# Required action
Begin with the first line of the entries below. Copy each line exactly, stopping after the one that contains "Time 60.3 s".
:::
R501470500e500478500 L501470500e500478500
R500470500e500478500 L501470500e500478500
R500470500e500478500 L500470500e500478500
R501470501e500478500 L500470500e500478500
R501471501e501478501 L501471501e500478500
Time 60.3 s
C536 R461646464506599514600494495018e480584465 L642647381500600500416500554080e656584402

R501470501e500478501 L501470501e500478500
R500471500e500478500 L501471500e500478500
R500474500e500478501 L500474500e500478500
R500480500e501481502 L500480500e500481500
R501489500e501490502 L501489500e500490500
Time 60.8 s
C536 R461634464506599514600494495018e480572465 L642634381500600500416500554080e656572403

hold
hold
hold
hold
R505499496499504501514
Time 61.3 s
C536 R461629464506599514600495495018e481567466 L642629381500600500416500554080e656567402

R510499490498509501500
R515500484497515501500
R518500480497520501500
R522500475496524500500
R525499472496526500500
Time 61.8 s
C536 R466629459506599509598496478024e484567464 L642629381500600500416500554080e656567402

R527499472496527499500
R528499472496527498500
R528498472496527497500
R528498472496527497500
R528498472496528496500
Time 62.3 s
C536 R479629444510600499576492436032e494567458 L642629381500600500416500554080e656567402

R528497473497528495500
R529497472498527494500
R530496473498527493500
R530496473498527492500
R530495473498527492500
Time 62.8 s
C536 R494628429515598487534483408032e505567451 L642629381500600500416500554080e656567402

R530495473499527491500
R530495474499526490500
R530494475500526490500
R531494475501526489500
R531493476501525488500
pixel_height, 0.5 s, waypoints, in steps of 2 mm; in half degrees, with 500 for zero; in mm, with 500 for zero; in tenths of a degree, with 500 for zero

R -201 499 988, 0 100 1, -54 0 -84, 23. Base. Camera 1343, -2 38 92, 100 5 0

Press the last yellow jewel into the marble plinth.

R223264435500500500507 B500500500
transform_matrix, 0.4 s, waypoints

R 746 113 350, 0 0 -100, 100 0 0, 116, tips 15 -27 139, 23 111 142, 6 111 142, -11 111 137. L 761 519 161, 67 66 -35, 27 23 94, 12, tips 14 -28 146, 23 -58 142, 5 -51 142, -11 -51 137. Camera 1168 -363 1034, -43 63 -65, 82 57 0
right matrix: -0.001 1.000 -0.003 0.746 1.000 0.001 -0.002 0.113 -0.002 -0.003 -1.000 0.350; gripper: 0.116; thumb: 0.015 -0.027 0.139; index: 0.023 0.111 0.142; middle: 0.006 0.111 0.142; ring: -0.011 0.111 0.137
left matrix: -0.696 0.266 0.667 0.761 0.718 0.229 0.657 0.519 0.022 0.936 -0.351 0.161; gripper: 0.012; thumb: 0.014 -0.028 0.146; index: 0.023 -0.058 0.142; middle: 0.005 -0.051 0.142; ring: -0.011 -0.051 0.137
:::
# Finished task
R501470500e500478500 L501470500e500478500
R500470500e500478500 L501470500e500478500
R500470500e500478500 L500470500e500478500
R501470501e500478500 L500470500e500478500
R501471501e501478501 L501471501e500478500
Time 60.3 s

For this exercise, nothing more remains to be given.